И действительно, он скинул с себя все, даже сапоги, и в одном белье начал ходить взад и вперед по отделениям. Эта глупость до того заразила весь вагон, что через минуту уже все путешественники были в одном белье и радостно приговаривали:

– Ну, теперь нам здесь преотлично! теперь ежели мы и совсем разденемся, так никто ничего сказать нам не смеет!

И таким образом ехали все вплоть до Петербурга, то раздеваясь, то одеваясь и выказывая радость неслыханную.

Точно так же было и в настоящем случае; вагон, в котором я поместился, можно было назвать, по преимуществу, ташкентским. Казалось, люди, собравшиеся тут, были не от мира сего, но принадлежали к числу выходцев какой-то отдаленной эпохи. Большинство состояло из отставных служак, уже порядочно обколоченных жизнью, хотя там и сям виднелось и несколько молодых людей, жертв преждевременной страсти к табаку и водке. Никаким другим цивилизующим орудием они не обладали, кроме сухих, мускулистых и чрезвычайно цепких рук, которыми они, по временам, как будто загребали. На многих были одеты такие же ополченки, как и на мне; от многих отдавало запахом овчины и водки… Но все говорили без устали; в душе у всякого жила надежда. Надо было видеть, с какою поспешностью проглатывали они на станциях стаканы очищенной, с какими судорожными движениями отдирали зубами куски зачерствелой колбасы! Казалось, земля горела под их ногами, и они опасались только одного: как бы не упустить времени!

– Да-с, – говорит кто-то в одном углу, – это, я вам доложу, сторонка! сверху палит, кругом песок… воды – ни капли! Ну, да ведь мы люди привышные!

– Так-то так, только вот насчет еды… ну, и тово-воно как оно – и этого тоже нету!

– Помилуйте! да какой вам еды лучше! баранина есть, водка есть… выпил рюмку, выпил другую, съел кусок…

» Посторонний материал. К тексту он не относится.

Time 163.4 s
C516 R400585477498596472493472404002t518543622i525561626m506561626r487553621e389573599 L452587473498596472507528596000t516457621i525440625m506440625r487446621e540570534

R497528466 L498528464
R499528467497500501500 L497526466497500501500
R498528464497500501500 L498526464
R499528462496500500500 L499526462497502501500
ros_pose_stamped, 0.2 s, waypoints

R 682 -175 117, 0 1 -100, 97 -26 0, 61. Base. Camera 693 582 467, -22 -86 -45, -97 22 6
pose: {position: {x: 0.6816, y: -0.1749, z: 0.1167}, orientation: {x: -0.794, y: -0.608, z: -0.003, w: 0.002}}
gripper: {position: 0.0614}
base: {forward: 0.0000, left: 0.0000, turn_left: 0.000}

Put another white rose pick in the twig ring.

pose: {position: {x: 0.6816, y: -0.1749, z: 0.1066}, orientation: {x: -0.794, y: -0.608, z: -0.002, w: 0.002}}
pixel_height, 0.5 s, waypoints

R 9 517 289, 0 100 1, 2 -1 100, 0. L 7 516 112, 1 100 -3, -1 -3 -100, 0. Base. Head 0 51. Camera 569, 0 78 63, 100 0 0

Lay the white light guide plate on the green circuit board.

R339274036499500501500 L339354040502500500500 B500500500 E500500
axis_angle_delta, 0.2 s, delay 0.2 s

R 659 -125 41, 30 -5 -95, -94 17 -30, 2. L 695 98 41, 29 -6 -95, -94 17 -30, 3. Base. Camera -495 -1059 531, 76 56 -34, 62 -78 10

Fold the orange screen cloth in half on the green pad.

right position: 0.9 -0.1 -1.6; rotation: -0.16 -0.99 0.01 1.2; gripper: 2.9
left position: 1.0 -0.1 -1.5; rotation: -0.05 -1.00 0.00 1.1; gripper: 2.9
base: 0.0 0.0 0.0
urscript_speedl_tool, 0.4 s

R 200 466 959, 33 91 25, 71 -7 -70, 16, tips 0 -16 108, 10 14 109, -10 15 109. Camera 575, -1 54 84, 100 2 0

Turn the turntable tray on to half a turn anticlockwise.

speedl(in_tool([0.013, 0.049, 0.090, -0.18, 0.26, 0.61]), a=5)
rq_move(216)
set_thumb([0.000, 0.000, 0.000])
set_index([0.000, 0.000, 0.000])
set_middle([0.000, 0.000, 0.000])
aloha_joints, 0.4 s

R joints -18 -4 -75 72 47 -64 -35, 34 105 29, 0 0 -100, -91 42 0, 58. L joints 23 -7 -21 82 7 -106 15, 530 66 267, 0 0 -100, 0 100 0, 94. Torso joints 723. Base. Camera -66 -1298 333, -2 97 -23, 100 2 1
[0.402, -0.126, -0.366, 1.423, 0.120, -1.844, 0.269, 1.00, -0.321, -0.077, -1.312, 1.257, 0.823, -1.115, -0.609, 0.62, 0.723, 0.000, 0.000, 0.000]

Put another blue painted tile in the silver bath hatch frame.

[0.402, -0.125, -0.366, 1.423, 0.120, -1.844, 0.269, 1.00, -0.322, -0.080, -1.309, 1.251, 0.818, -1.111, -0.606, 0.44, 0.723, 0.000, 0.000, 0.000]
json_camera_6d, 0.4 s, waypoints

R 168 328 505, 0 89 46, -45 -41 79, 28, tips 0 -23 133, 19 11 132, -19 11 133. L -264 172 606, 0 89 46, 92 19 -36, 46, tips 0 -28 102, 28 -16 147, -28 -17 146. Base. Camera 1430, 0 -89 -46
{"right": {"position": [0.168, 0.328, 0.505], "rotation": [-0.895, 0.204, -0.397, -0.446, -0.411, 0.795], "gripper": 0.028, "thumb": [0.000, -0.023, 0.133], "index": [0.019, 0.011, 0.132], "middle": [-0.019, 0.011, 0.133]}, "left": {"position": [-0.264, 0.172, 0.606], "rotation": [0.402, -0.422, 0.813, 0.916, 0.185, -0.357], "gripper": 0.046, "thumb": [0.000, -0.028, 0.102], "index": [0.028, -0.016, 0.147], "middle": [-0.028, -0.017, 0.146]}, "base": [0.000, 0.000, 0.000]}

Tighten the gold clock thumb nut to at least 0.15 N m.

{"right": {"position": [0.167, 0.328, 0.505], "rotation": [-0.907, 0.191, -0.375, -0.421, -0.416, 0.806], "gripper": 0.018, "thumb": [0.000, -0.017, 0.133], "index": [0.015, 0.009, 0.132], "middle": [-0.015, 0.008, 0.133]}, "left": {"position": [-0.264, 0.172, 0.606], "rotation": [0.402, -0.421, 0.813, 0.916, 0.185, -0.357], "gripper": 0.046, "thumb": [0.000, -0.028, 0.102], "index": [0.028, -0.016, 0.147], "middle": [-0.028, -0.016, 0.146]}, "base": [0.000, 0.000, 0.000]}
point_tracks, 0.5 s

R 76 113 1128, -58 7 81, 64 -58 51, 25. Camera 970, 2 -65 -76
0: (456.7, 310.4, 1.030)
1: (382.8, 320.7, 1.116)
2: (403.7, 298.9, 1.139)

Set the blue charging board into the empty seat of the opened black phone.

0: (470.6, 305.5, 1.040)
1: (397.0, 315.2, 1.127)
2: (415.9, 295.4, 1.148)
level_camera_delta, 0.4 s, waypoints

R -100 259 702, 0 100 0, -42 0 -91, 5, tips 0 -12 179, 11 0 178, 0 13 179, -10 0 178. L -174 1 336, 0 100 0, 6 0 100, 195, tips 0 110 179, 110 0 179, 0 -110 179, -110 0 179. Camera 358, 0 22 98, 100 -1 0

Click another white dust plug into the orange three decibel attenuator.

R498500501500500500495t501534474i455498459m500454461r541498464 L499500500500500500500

– То-то, что водка-то там кусается; а хлебного, так сказывают, и в заводе нет!

– Так что ж! еще лучше – из рису ее там делают! От этой, от рисовой-то, и голова никогда не болит!

В другом углу:

– В этих-то обстоятельствах, доложу вам, я уже не в первый раз нахожусь…

– Ссс…

– Да-с, вот тоже в шестьдесят третьем году, сижу, знаете, слышу: шумят! Ну, думаю, люди нужны! Надеваю вот эту самую дубленку и прямо к покойному генералу! Вышел… хрипит! – Ну? говорит. – Так и так, говорю: – готов! Хорошо, говорит, мне люди нужны… Только и слов у нас с ним было. Налево круг-ом… Качай! И какую я, сударь, там полечку подцепил – масло!